Umbrella of Love — Kegunaan Lain Dari Payung
“Gue mau ngomong sama Kim Sunwoo.”
Semua siswa yang masih ada di kelas 11-5 pada saat istirahat itu menoleh ke arah pintu kelas. Changbin berdiri di sana dengan wajah kesal dan tangan dimasukkan ke saku celana seragamnya.
“Gue nggak mau ngomong,” jawab Sunwoo datar sambil menatap ke luar jendela kelas dari bangkunya. Changbin mendekati bangku Sunwoo dan berdiri di sebelahnya.
“Gue nggak minta persetujuan lo. Gue pemberitahuan doang, yang berarti gue tetep bakal ngomong sama lo.”
“Same goes here.
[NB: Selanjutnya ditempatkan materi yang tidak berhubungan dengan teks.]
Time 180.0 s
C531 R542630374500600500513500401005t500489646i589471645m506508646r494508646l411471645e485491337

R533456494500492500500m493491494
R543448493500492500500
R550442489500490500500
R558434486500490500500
Gue juga tetep bakal nggak mau ngomong sama lo.” Sunwoo masih tidak mau menatap Changbin.
“Hakkie pingsan.”
Kalimat itu memberi dampak yang sangat efektif, karena Sunwoo langsung menolehkan kepalanya ke arah Changbin.
“Apa lo bilang?”
“Ju Haknyeon pingsan. Waktu pelajaran Olahraga. Demam.”
“Kok bisa?”
“Kemaren dia ujan-ujanan ngejar lo.”
“Dia 'kan bawa payung?!”
“Mana kepikiran dia buat buka payung dulu baru ngejar lo?!”
“Hah?”
“Rumah lo di YYY, 'kan?” Sunwoo mengernyit heran dengan pergantian topik secara tiba-tiba itu.
“Yeah.”
“Rumah Hakkie di ZZZ.”
“Hah?! Katanya rumahnya di YYY juga??”
“Dia bohong biar bisa pulang bareng sama lo.”
“Ke— Kenapa?”
“Otak lo yang bikin lo sering jadi juara olim Matematika itu nggak bisa mikir sampe sana?!” kata Changbin gemas.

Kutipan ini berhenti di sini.